31. What are you looking forward to in the distant future?Not sure. I want to say I’m excited to graduate next spring, but that also brings a lot of anxiety, because I’m still not sure what I’m doing with my life.
32. If you could go anywhere right now, where would you go? Umm well I’ve been missing the northeast but this seems like a bad time lol. I’d be down to go camping though, I really need to spend some time in the outdoors. I don’t really care much of where, as long as it’s not too cold (so probably somewhere in a different part of texas)

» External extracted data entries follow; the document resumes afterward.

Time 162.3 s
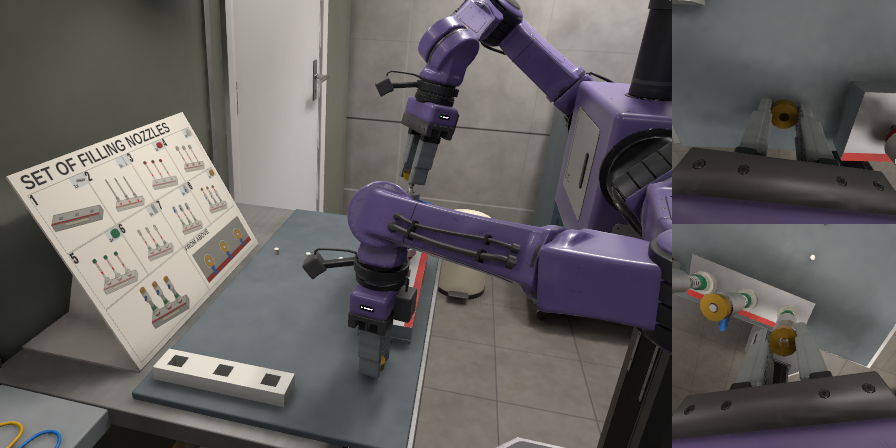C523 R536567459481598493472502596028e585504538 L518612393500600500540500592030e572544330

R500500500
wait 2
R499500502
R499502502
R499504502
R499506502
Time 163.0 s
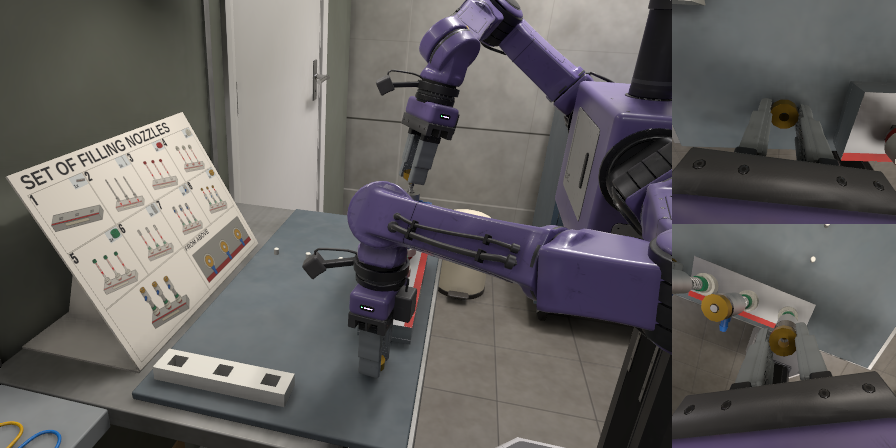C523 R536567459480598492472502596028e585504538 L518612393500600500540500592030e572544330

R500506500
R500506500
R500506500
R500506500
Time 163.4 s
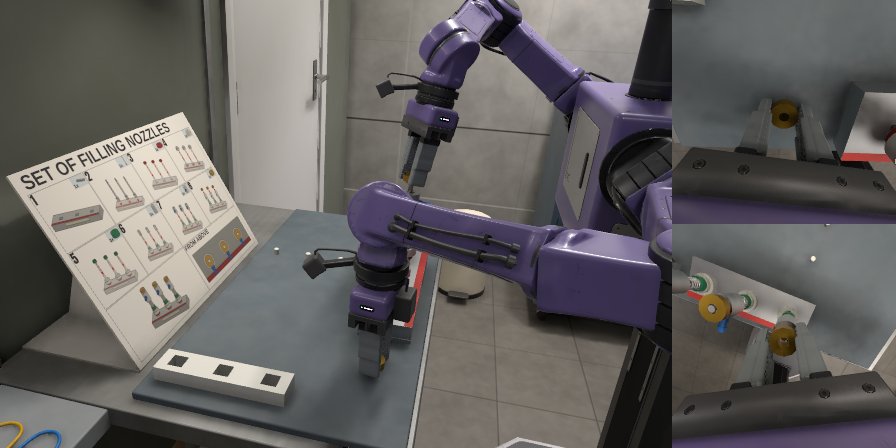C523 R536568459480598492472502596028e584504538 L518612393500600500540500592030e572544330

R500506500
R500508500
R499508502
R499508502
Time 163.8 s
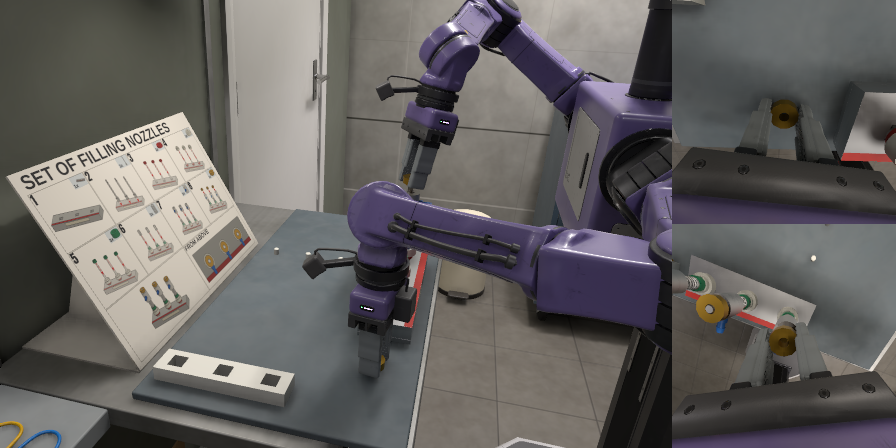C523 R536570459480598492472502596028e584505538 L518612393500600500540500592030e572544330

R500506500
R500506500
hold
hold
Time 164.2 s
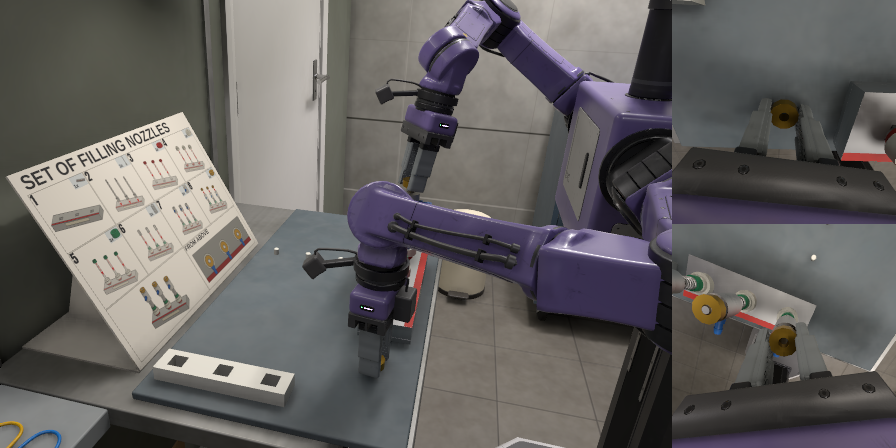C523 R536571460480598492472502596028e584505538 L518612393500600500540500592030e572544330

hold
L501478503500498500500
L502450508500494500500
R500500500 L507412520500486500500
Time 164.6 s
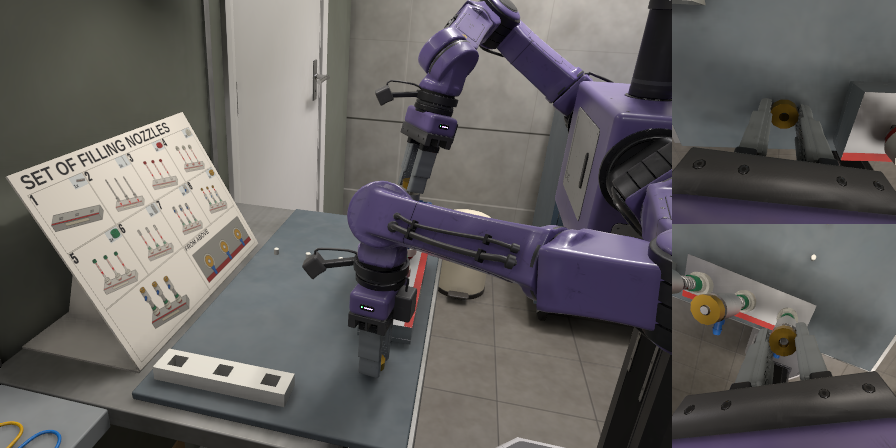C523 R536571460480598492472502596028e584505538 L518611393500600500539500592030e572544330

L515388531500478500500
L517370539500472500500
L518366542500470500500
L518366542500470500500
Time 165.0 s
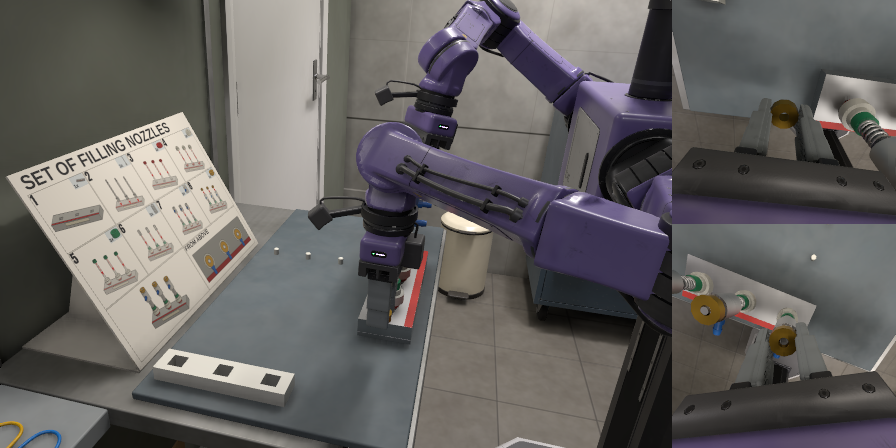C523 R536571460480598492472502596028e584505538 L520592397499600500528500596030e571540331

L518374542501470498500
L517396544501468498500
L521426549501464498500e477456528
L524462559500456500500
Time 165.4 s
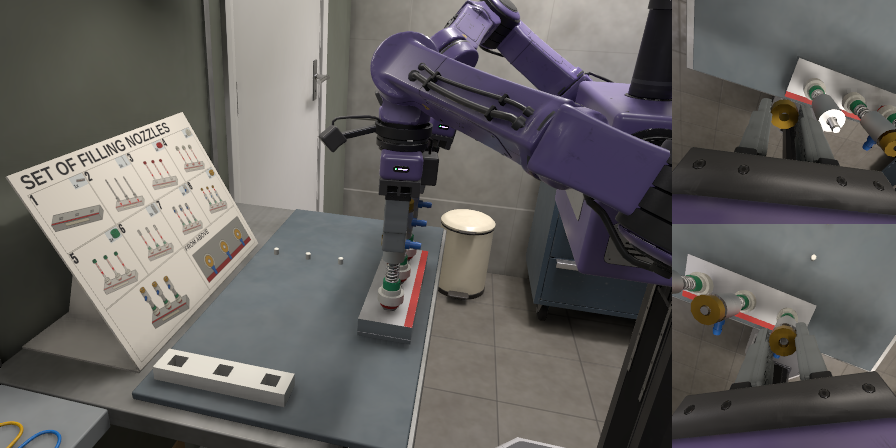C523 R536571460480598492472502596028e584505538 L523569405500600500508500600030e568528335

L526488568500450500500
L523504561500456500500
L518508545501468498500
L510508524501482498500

33. Do you sleep with your door open or closed? Room door closed (bc I live in a shared house) , closet door can be either
34. What’s your favorite flower? Idk? I really just like flowers in general, but I do really like irises and lotuses
35. Do you currently have a squish? I’m nursing like 4 separate crushes all of various intensities and stages of progression and it’s killing me rn :(
36. Do you like your middle name? it’s alright. I haven’t a known a lot of Brian’s I like (my uncle and my ex’s dad come to mind) but my dad gave it to me out of respect to his older brother, which I respect (despite my uncle’s issues, I care for him a lot and he’s been one of my closest uncles), and it doesn’t really ever come up anyway
37. Do you prefer dogs or cats? Cats!
38. Do you have any phobias? I don’t think I have any fears or anxieties intense enough to really be phobias, so I guess let’s just say no!
39. Do you stay up late? Frequently! my body has always been wired to run pretty late (even as a kid I was most comfortable going to bed after 10) and these days I usually get to bed between 11p-2a
43. Do you have siblings? How many? I have four older siblings! (I’m the youngest) 3 older sisters and my brother who’s the oldestThank you so much!!!